In early 2020 the Florida Department of Highway Safety and Motor Vehicles (“DHSMV”) served Administrative Complaints against multiple motor vehicle dealerships related to alleged untimely submission of titling paperwork resulting from a motor vehicle transaction. As most dealers are aware, Florida law (Fla. Stat. § 320.23(6)(a) & (b)) requires a motor vehicle dealer to submit an application for certificate of title within 30 days after delivery of a vehicle to a customer and also requires that a dealer who acquires a trade-in vehicle from a customer to file a Notice of Sale with the DHSMV within 30 days of the transaction.

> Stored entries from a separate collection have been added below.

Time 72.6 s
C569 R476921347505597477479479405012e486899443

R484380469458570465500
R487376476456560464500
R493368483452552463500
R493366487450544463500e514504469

While a few instances of untimely title-work may seem fairly innocuous, failure of a dealer to comply with these requirements could carry significant consequences, including, revocation of a dealer’s license and large monetary fines. Section 320.27(9)(b)(6), Florida Statutes, allows the DHSMV to deny, suspend, or revoke any motor vehicle dealer’s license upon proof that a dealer has committed, with sufficient frequency so as to establish a pattern of wrongdoing, violations to include failure to apply for transfer of a title. The DHSMV is further authorized to impose and collect fines up to $1,000 per violation against any licensee if it is found to have violated the title transfer requirements.

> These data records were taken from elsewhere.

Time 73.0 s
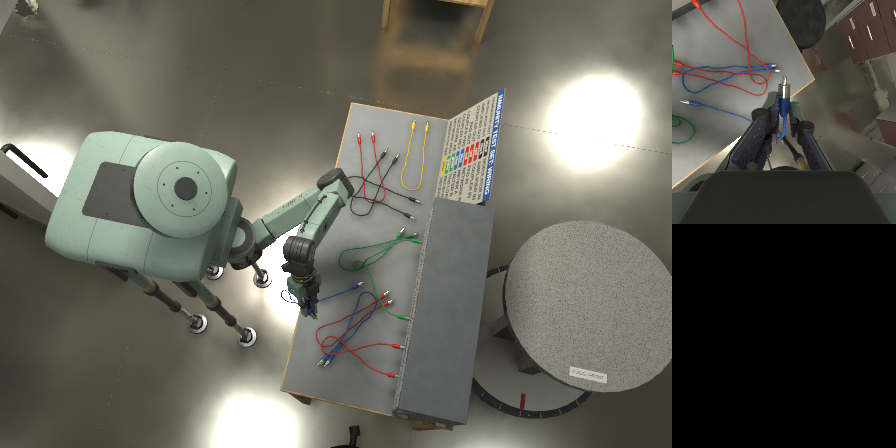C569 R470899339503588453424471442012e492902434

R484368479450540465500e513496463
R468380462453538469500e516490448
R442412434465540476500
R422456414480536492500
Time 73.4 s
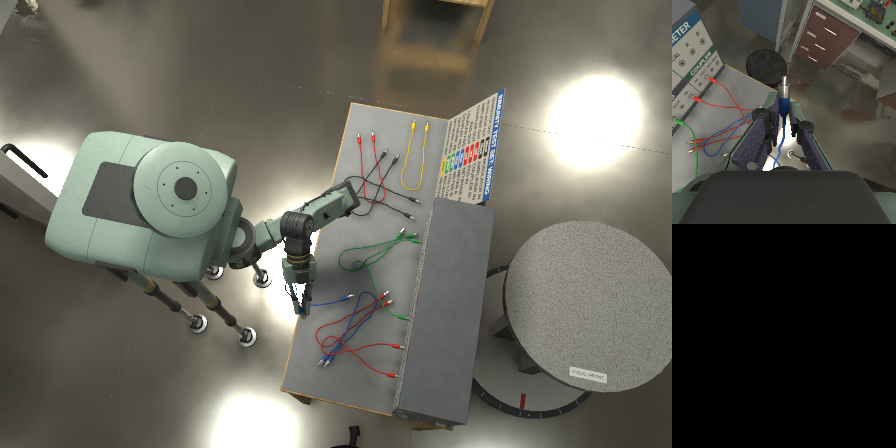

The Administrative Complaints served in early 2020 asserting titling violations appear to have been the result of a state-wide effort to audit dealership sales to evaluate titling compliance. While the DHSMV did not issue any Emergency Orders suspending or extending these statutory requirements as a result of COVID-19, it seems that the Department may have paused its efforts to enforce titling violations due to the impact of the Pandemic.
As we slowly progress back to something close to normalcy, it is important that dealers double-check that they are complying with titling requirements. If the Department begins to reinitiate its compliance enforcement efforts, non-compliant dealers can expect to receive Administrative Complaints asserting titling violations. If a dealer does receive an Administrative Complaint, it is imperative that a dealer immediately contact their dealer attorney. Failure by a dealer to respond and/or file a protest within 21 days of receiving the Administrative Complaint waives its right to dispute the factual claims of the Complaint. In effect, failure to respond allows the DHSMV to then issue a penalty of its own choosing against the dealer and strips the dealer of any right to dispute or appeal the decision. These penalties could be as high as a fine of $1,000 for each alleged titling violation, temporary suspension of the dealer’s license, or, at worst, the revocation of a dealer’s license.
As we entered the new year, dealers should re-evaluate their titling efforts to make sure that paperwork is being submitted with the 30 days deadline. If past-due submissions are still lingering, usually the result of customer non-responsive or failure to fully complete key documentation during the sale, it would be wise to make efforts to resolve these submissions so that no violations are present if/when the DSHMV reinitiates enforcement actions.
Any questions regarding these compliance obligations or strategy for responding to an administrative action should be directed to your dealer attorney.